The article described how Armstrong applies his legendary abruptness to his task. He cajoles and pleads, but he also demands and shames, to get people to help in his quest. At one point in the story, he tells Joshua Bolten, today the White House chief of staff but then the budget director, “I know there’s Iraq and Afghanistan and Katrina, but this is more important.” Talking to the Sports Illustrated reporter, Armstrong pointed out that cancer kills 1,500 Americans each day. And one of his colleagues remarked that people are far more afraid of getting cancer than they are of other bad news, like a terrorist attack.

To me, this represents the classic tension between what is urgent — cleaning up after Katrina, protecting the troops (and hopefully the citizenry) in Iraq — and what is more needful. Not that we shouldn’t shore up New Orleans, or shouldn’t try to improve the situation in Iraq — heaven forbid — but that cancer is actually, indisputably, a greater threat in the long run, and ought to be targeted accordingly. For Armstrong, this means unlocking billions of federal dollars for cancer research and, with or without the government billions, raising many millions of private money through his foundation.

Would that more of us were willing to shift our priorities to what is really needful rather than what is urgent. We succumb to the dulcet pleadings of advertisers to buy into this mutual fund, or to eat that doughnut. Advertisers are experts at creating urgency where none existed before, and so we look into that mutual fund, when in fact the most needful thing most people could do to improve their financial situation is simply to live within their means, or perhaps to improve career prospects through better training and more concentrated effort on the job. We experience an urgent desire for the doughnut despite the greater need to lay off the sweets and improve our health. We ignore what is needed over the long term in favor of what burns at the moment.

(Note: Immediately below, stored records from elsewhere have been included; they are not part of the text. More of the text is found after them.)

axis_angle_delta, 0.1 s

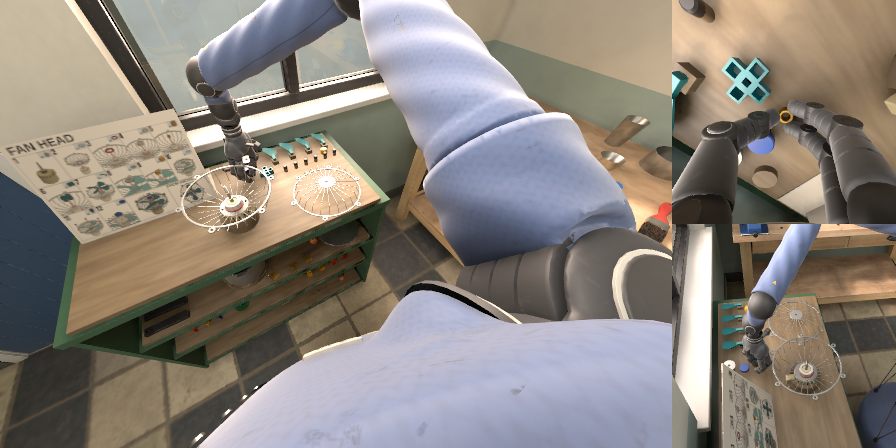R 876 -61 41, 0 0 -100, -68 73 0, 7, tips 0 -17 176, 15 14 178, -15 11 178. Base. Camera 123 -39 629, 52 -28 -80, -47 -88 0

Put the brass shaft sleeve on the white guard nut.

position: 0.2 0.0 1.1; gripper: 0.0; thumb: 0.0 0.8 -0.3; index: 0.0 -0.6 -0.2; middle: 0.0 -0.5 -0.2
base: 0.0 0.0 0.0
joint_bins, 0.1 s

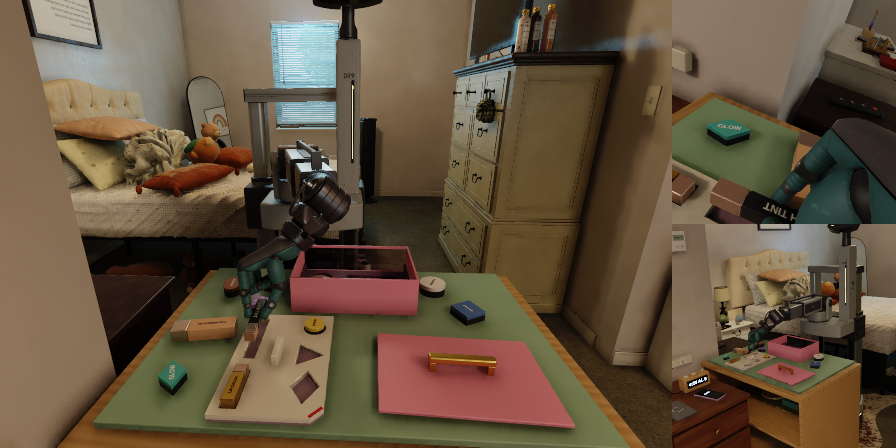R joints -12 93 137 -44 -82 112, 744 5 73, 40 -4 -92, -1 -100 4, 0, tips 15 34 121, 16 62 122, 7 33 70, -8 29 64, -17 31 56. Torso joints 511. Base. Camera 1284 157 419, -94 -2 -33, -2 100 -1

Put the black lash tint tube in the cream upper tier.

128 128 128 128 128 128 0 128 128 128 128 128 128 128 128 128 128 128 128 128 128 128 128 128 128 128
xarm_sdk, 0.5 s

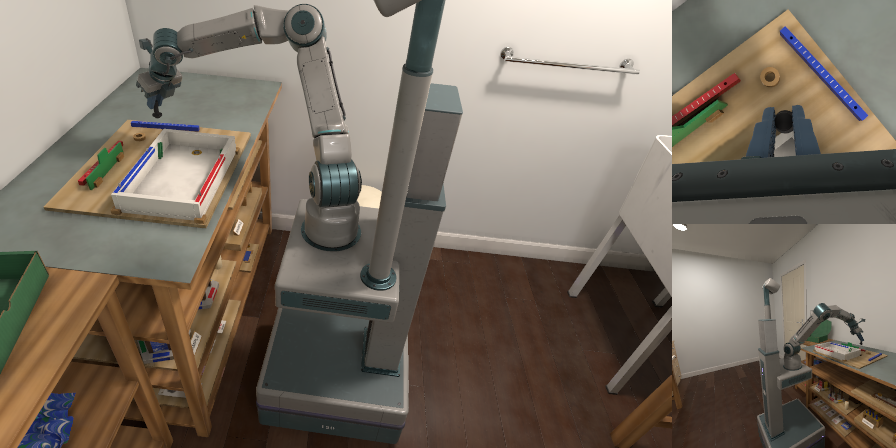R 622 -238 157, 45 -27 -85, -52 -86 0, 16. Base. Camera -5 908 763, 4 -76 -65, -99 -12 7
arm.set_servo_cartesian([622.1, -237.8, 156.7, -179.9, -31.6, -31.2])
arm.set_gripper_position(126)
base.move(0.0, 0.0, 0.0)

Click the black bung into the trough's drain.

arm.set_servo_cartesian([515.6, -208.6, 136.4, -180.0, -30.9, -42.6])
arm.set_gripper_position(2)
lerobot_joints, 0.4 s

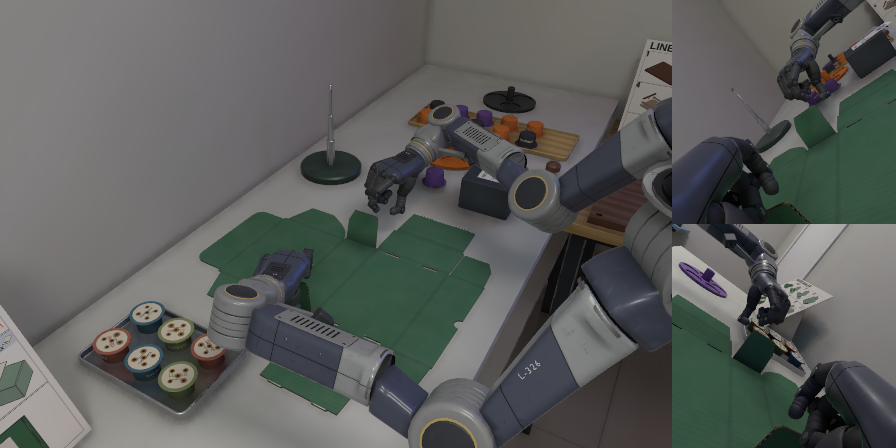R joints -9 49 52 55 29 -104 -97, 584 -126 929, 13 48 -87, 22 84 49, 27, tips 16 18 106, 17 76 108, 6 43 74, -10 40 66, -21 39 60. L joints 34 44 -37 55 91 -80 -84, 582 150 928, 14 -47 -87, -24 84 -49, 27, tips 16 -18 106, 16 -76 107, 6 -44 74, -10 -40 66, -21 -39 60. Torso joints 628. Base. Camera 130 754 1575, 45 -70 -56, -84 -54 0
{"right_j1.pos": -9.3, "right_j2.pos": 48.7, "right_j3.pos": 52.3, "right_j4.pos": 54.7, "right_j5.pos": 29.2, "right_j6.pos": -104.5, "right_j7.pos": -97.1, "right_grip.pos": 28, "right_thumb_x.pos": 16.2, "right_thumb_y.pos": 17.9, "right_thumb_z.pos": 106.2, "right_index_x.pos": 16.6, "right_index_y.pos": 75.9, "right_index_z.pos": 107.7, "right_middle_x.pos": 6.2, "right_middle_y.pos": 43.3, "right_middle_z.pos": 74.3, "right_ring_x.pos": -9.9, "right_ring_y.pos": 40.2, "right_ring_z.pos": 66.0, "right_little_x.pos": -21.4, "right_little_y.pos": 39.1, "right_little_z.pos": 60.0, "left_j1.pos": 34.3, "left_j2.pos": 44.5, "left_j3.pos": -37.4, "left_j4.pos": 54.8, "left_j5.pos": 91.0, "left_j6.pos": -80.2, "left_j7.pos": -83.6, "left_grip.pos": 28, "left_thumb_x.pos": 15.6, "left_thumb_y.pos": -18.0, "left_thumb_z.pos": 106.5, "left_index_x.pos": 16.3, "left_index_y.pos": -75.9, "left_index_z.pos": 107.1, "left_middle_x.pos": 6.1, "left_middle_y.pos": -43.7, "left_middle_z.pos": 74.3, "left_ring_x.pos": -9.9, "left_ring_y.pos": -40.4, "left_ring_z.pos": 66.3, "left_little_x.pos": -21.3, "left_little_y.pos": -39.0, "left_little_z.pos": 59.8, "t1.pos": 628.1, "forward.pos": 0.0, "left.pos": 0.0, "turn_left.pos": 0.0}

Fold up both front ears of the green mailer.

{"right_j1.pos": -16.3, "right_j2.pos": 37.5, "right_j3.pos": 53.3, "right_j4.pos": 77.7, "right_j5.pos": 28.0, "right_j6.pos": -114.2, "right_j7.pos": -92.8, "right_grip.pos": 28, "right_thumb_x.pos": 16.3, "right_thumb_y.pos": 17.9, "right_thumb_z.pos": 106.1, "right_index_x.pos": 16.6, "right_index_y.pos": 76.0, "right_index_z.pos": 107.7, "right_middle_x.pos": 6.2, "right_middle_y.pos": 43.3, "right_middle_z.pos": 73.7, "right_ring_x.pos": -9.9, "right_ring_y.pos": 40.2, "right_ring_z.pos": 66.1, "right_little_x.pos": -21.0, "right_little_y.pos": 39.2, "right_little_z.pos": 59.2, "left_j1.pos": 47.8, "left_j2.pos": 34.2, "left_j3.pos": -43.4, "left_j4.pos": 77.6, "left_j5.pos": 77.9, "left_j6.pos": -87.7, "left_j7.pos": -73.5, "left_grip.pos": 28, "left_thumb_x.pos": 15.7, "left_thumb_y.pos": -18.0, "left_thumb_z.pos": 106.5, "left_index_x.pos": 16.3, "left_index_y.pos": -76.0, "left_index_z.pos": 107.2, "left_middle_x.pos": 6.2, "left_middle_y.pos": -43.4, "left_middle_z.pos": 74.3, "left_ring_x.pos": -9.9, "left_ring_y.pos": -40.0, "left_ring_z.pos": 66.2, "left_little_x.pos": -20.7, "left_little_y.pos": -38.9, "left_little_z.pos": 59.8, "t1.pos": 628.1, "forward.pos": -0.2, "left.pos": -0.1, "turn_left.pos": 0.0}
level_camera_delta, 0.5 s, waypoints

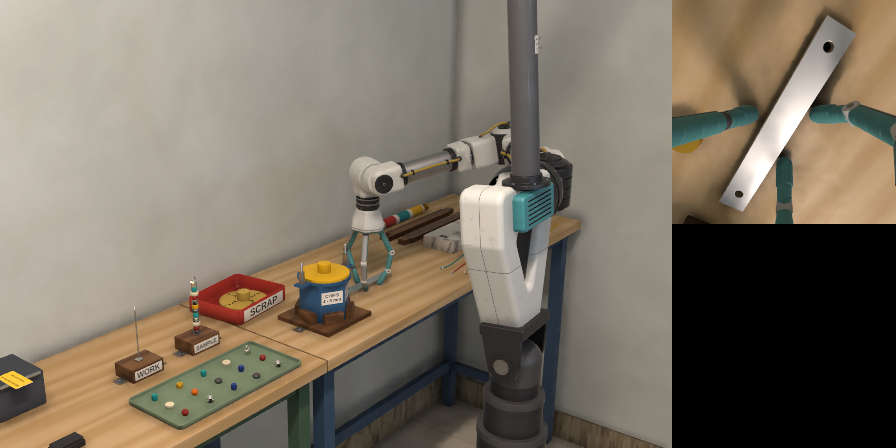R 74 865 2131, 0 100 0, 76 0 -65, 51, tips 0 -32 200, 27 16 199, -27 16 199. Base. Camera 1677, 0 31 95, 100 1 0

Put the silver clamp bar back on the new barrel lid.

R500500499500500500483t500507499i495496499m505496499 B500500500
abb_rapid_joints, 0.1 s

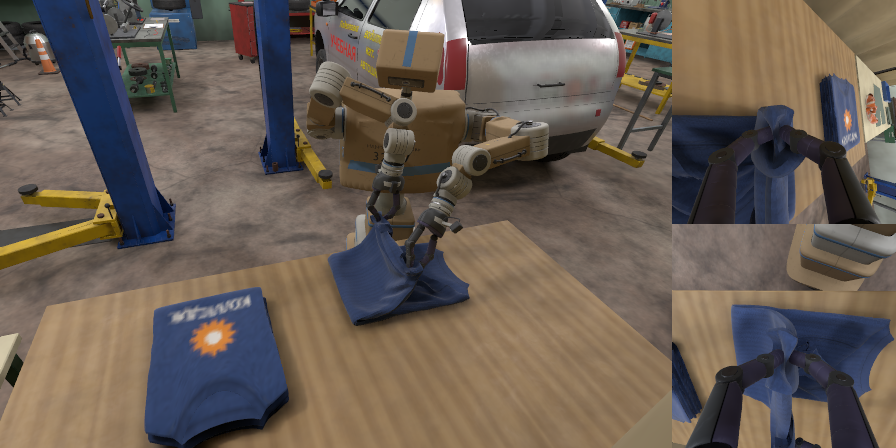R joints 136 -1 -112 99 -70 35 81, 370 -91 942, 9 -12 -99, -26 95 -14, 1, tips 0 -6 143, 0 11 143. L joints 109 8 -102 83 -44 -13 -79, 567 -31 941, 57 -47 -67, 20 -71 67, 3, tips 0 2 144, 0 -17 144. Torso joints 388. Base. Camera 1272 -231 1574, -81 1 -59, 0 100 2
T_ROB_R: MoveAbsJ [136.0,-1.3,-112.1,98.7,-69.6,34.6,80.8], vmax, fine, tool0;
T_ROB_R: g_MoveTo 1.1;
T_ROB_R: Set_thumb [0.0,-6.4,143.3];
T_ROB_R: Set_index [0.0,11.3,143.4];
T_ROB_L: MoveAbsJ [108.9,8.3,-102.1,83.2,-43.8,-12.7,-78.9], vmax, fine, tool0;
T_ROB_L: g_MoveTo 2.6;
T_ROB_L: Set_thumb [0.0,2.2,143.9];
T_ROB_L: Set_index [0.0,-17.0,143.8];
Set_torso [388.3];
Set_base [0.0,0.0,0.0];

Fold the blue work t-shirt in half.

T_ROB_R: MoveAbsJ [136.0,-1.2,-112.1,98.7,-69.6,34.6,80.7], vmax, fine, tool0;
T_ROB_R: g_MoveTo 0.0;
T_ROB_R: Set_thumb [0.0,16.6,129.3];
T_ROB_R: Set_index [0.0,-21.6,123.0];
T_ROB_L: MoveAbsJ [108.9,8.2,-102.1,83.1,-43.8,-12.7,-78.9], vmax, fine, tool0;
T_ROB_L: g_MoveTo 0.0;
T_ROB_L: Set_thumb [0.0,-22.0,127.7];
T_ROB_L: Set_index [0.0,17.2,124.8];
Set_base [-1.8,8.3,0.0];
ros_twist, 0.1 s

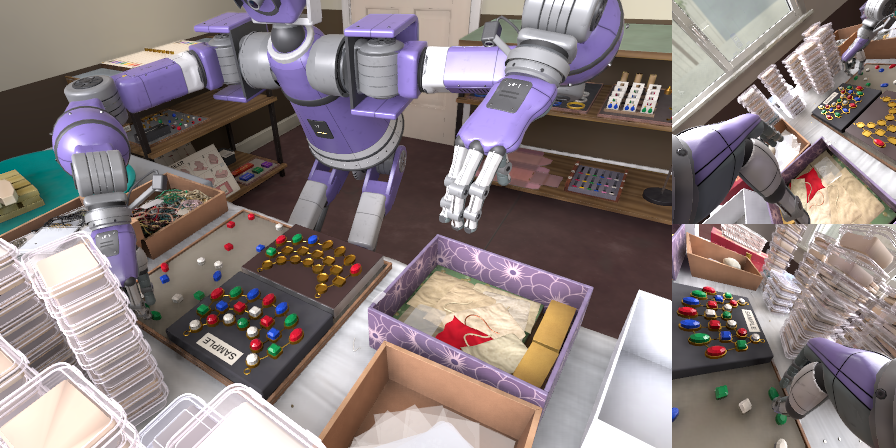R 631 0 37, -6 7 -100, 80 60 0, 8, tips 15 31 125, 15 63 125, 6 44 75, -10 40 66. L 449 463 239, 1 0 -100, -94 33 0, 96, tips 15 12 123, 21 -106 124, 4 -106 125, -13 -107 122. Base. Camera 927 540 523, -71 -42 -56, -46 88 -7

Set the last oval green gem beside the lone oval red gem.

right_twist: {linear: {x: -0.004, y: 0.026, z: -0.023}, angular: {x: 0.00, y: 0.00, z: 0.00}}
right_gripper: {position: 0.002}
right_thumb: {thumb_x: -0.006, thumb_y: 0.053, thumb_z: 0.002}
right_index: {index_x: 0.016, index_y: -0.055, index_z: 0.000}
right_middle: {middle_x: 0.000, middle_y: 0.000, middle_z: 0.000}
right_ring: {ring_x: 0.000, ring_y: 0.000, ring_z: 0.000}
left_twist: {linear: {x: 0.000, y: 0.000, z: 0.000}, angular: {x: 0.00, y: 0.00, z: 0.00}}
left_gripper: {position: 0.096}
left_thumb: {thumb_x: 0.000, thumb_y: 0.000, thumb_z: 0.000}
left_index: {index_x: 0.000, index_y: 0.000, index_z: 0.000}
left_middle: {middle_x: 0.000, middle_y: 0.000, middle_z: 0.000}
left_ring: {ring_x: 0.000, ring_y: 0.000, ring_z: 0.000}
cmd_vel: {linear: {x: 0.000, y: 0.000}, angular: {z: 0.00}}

Armstrong is quite right that the same thing happens perpetually within government budgeting. Many people, in theory, would rather that the government, the society, spent more money more intelligently on schools and less money on prisons. Yet too many of us clamor for the government to “get tough” with petty criminals, especially petty drug criminals, who overburden our prison system yet present no large threat to society. What is needful is a larger commitment to revise our drug laws, our penal code, and our approach to incarceration on the one side, and our whole approach to education on the other. But to raise the issue too strenuously draws the brickbats of those who are invested in the status quo, whether they make money from building prisons, or make political hay from appearing “tough” about drug laws, or simply because they have an emotional investment in maintaining “order” in our society — regardless of how fictive or corrupt their brand of order is.

If we focused on needful things rather than urgent ones, we would not be misled by the election-year shenanigans of politicians. The United States would seek some comprehensive improvement in its labor relationship with Mexico, rather than wasting time arguing about a ridiculous, spendthrift wall separating peaceful neighbors. We would plow money into cancer research before we would prop up a failed military project in the Middle East. Individually, we would remember that living to a ripe old age with a healthy heart is better and more needful than eating our fill of junk here and now.

It is a challenge. Our appetites take over and want to be satisfied; if they didn’t few smokers would keep up smoking, because the pleasure in the short term wouldn’t justify the lung damage (et cetera) in the long term. But alas.

Reflect on this: What in your own life is needful? What are the merely urgent signals to which you respond instead? How could your relationship to needful and urgent ends change?